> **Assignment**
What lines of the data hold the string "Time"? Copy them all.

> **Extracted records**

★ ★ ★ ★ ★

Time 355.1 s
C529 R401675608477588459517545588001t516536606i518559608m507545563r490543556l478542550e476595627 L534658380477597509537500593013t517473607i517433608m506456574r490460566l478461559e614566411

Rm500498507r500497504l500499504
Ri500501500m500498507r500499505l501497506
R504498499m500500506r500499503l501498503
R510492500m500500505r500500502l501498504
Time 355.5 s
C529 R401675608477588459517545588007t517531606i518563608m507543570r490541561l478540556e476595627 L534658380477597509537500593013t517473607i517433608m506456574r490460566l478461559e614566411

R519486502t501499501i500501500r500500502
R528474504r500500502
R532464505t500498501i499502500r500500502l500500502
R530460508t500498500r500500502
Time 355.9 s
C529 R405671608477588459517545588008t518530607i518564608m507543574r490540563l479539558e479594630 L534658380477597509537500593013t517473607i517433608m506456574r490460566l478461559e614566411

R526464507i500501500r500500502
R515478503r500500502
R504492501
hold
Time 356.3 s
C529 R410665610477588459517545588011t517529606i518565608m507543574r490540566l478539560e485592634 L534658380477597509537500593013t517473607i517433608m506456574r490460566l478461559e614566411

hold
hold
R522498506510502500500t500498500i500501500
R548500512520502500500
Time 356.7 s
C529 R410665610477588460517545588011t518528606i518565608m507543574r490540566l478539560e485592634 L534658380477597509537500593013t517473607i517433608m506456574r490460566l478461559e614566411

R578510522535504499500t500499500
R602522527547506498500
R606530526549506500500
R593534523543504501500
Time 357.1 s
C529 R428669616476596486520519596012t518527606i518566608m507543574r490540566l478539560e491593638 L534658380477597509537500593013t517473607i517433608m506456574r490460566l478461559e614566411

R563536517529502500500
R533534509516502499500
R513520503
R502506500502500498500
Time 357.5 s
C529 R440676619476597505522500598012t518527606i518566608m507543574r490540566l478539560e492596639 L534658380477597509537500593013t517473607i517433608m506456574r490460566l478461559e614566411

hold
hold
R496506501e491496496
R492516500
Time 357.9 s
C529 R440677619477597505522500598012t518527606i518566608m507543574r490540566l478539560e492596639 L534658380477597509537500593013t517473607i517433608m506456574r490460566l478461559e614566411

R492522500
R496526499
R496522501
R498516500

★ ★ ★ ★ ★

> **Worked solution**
Time 355.1 s
Time 355.5 s
Time 355.9 s
Time 356.3 s
Time 356.7 s
Time 357.1 s
Time 357.5 s
Time 357.9 s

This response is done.